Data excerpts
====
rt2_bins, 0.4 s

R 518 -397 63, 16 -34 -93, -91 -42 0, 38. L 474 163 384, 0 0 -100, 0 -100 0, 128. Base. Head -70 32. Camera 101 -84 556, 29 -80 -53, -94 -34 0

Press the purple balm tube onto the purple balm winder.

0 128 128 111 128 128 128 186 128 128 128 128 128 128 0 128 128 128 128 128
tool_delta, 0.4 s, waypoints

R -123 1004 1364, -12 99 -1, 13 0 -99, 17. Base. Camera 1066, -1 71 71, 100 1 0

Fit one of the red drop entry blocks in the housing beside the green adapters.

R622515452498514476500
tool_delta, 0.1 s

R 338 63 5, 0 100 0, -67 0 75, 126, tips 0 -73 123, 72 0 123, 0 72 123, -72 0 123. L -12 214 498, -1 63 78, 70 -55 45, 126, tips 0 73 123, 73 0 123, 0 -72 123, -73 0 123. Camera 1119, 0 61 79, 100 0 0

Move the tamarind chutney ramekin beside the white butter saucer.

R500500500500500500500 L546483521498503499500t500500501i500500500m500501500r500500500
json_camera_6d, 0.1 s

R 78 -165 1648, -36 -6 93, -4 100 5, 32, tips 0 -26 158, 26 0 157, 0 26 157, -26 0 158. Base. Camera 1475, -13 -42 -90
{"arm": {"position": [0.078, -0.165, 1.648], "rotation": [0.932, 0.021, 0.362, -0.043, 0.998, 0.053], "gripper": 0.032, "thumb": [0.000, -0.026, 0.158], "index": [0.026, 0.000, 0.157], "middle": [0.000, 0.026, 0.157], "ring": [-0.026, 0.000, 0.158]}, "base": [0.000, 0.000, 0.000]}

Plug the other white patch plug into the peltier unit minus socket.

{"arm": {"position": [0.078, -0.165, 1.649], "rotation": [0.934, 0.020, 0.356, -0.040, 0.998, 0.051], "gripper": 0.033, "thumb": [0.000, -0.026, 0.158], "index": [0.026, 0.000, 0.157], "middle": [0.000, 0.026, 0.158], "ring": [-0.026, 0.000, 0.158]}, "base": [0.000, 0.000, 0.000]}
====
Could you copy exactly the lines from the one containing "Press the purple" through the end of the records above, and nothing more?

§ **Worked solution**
Press the purple balm tube onto the purple balm winder.

0 128 128 111 128 128 128 186 128 128 128 128 128 128 0 128 128 128 128 128
tool_delta, 0.4 s, waypoints

R -123 1004 1364, -12 99 -1, 13 0 -99, 17. Base. Camera 1066, -1 71 71, 100 1 0

Fit one of the red drop entry blocks in the housing beside the green adapters.

R622515452498514476500
tool_delta, 0.1 s

R 338 63 5, 0 100 0, -67 0 75, 126, tips 0 -73 123, 72 0 123, 0 72 123, -72 0 123. L -12 214 498, -1 63 78, 70 -55 45, 126, tips 0 73 123, 73 0 123, 0 -72 123, -73 0 123. Camera 1119, 0 61 79, 100 0 0

Move the tamarind chutney ramekin beside the white butter saucer.

R500500500500500500500 L546483521498503499500t500500501i500500500m500501500r500500500
json_camera_6d, 0.1 s

R 78 -165 1648, -36 -6 93, -4 100 5, 32, tips 0 -26 158, 26 0 157, 0 26 157, -26 0 158. Base. Camera 1475, -13 -42 -90
{"arm": {"position": [0.078, -0.165, 1.648], "rotation": [0.932, 0.021, 0.362, -0.043, 0.998, 0.053], "gripper": 0.032, "thumb": [0.000, -0.026, 0.158], "index": [0.026, 0.000, 0.157], "middle": [0.000, 0.026, 0.157], "ring": [-0.026, 0.000, 0.158]}, "base": [0.000, 0.000, 0.000]}

Plug the other white patch plug into the peltier unit minus socket.

{"arm": {"position": [0.078, -0.165, 1.649], "rotation": [0.934, 0.020, 0.356, -0.040, 0.998, 0.051], "gripper": 0.033, "thumb": [0.000, -0.026, 0.158], "index": [0.026, 0.000, 0.157], "middle": [0.000, 0.026, 0.158], "ring": [-0.026, 0.000, 0.158]}, "base": [0.000, 0.000, 0.000]}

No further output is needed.